In the end, there were no magic formulae. The negotiations were interrupted because of a violent incident back home and never reached a satisfactory conclusion. Barak put a brave face on it and fought to the end but nothing could save him. As the results came in this week, an international human rights worker who was also watching remarked: "He really screwed up". It is now conventional wisdom that Barak was an inept politician. Israelis say he went too far, too fast, in pursuit of peace. Outsiders believe he cracked down too hard on the Palestinian youths throwing stones, generating widespread anger and making it impossible for their leaders to cut a deal.

But the human rights activist made another pertinent observation: Barak's toughness with the Palestinian protesters was deemed just about tolerable by international opinion because he was, at the same time, trying to make peace. If Sharon, who is not known as a peacemaker and has a reputation as a very hard man indeed, tries to implement tough measures against the Palestinians, it will likely produce a much greater backlash. He is the ideal demon-figure for the international liberal-left.

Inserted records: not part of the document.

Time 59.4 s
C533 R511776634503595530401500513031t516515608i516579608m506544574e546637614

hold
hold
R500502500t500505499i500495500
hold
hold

Against that, there is little evidence that "the Bulldozer" cares a dried fig for international public opinion. If past behaviour is a reliable guide, he will look after his own people first, let the chips fall where they may. Mao Zedong said a guerrilla must move among the people like a fish in the water: don't be surprised if "Arik" seeks to drain the water.

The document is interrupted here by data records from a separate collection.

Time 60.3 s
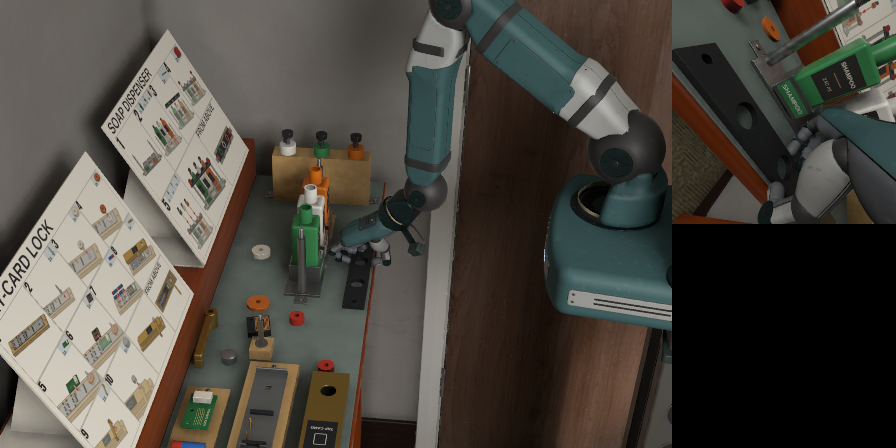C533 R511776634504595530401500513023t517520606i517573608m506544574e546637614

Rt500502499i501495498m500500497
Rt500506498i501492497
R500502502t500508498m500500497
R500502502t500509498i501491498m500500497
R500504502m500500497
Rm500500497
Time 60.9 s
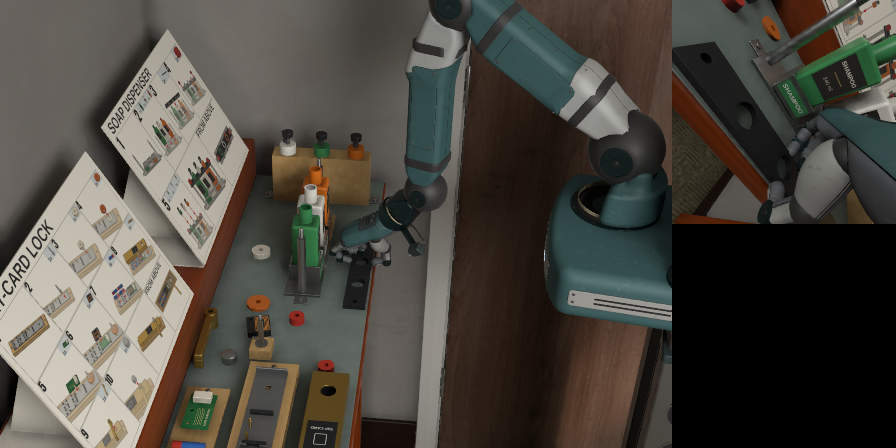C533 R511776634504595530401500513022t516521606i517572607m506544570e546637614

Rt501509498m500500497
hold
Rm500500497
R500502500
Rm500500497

Depressing? Don't look to the Middle East these days for reason to be cheerful. The only hope, because nobody else has the same power or influence, is that the US will exert a restraining hand on both sides. They could tell Sharon to be on his best behaviour: which, for much of the election campaign, he was. They could also plead with the Palestinians to hold back and see if anything can be salvaged from an admittedly unpromising situation.

THERE are wild cards on both sides. Funerals of militants on the Gaza Strip are accompanied by other young men dressed in martyr's white and sporting explosives around their waist. It is a chilling sight. Meanwhile, one of Sharon's more extreme supporters in the Israeli parliament has reportedly boasted of Israel's ability to burn Beirut and bomb Tehran. But, as though seeking to damp down expectations, the US Secretary of State, Colin Powell, has instructed his ambassadors to stop using the term "peace process" about the Middle East. It has been replaced in the diplomatic lexicon by "peace negotiations" or "movements towards peace". In his last days in office, President Clinton tried to save the process and Barak along with it. He even went on Israeli television to give implicit support to the incumbent. Clinton added he was also planning to learn Hebrew - "and Irish".

A sharp assessment of the new Israeli leader was made by the Belfast-born and Dublin-reared late President of Israel, Chaim Herzog, who wrote of Sharon's military career: "Few, if any, of his superior officers over the years had a good word to say for him as far as human relations and integrity were concerned, although none would deny his innate ability as a field soldier. Probably because of this, he never achieved his great ambition, to be chief of staff of the armed forces".

But this week, Sharon achieved another great ambition. One of his senior advisers has been reiterating all week that the new leader will imitate the British Government's Northern Ireland policy in refusing to talk to the Palestinians until the intifada stops. He was clearly unaware that there were contacts, even while the violence was going on. The contacts took place because realistic people on both sides were looking for a way out of a dangerous situation. Perhaps similar contacts are taking place between people of goodwill in the Palestinian and Israeli camps. Let's hope they are, and that they prove successful because, to quote Chaim Herzog again, writing about the 1995 assassination of Prime Minister Yitzhak Rabin: "The fires of destruction are burning at the edge of the camp. If we do not, together, hasten to extinguish them, they will destroy our entire house".